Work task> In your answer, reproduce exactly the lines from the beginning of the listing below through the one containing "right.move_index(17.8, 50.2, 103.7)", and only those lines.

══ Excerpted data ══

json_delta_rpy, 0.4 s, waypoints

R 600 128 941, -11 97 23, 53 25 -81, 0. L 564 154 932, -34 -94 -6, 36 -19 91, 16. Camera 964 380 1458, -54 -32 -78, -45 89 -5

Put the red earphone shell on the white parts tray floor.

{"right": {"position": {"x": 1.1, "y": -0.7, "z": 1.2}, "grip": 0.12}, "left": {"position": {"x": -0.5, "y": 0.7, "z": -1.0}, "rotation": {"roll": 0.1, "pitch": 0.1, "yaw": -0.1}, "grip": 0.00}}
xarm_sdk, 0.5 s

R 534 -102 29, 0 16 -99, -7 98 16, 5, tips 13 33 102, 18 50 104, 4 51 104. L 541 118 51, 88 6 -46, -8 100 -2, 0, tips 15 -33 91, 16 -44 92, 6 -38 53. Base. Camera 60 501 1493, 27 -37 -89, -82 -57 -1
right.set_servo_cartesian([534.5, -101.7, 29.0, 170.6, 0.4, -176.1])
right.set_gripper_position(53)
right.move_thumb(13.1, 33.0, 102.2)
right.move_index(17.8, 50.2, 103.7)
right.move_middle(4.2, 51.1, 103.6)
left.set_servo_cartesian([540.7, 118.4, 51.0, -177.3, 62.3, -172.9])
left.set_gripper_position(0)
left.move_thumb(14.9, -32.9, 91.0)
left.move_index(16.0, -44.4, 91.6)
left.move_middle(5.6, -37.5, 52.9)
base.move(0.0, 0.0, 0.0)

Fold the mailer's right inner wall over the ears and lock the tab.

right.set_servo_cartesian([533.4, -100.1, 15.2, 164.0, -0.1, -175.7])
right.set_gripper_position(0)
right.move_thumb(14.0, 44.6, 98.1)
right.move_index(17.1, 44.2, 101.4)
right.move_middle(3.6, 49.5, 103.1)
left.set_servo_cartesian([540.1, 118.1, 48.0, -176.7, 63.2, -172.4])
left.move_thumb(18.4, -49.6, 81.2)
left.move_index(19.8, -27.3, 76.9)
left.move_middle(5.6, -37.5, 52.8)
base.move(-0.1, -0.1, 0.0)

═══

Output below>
json_delta_rpy, 0.4 s, waypoints

R 600 128 941, -11 97 23, 53 25 -81, 0. L 564 154 932, -34 -94 -6, 36 -19 91, 16. Camera 964 380 1458, -54 -32 -78, -45 89 -5

Put the red earphone shell on the white parts tray floor.

{"right": {"position": {"x": 1.1, "y": -0.7, "z": 1.2}, "grip": 0.12}, "left": {"position": {"x": -0.5, "y": 0.7, "z": -1.0}, "rotation": {"roll": 0.1, "pitch": 0.1, "yaw": -0.1}, "grip": 0.00}}
xarm_sdk, 0.5 s

R 534 -102 29, 0 16 -99, -7 98 16, 5, tips 13 33 102, 18 50 104, 4 51 104. L 541 118 51, 88 6 -46, -8 100 -2, 0, tips 15 -33 91, 16 -44 92, 6 -38 53. Base. Camera 60 501 1493, 27 -37 -89, -82 -57 -1
right.set_servo_cartesian([534.5, -101.7, 29.0, 170.6, 0.4, -176.1])
right.set_gripper_position(53)
right.move_thumb(13.1, 33.0, 102.2)
right.move_index(17.8, 50.2, 103.7)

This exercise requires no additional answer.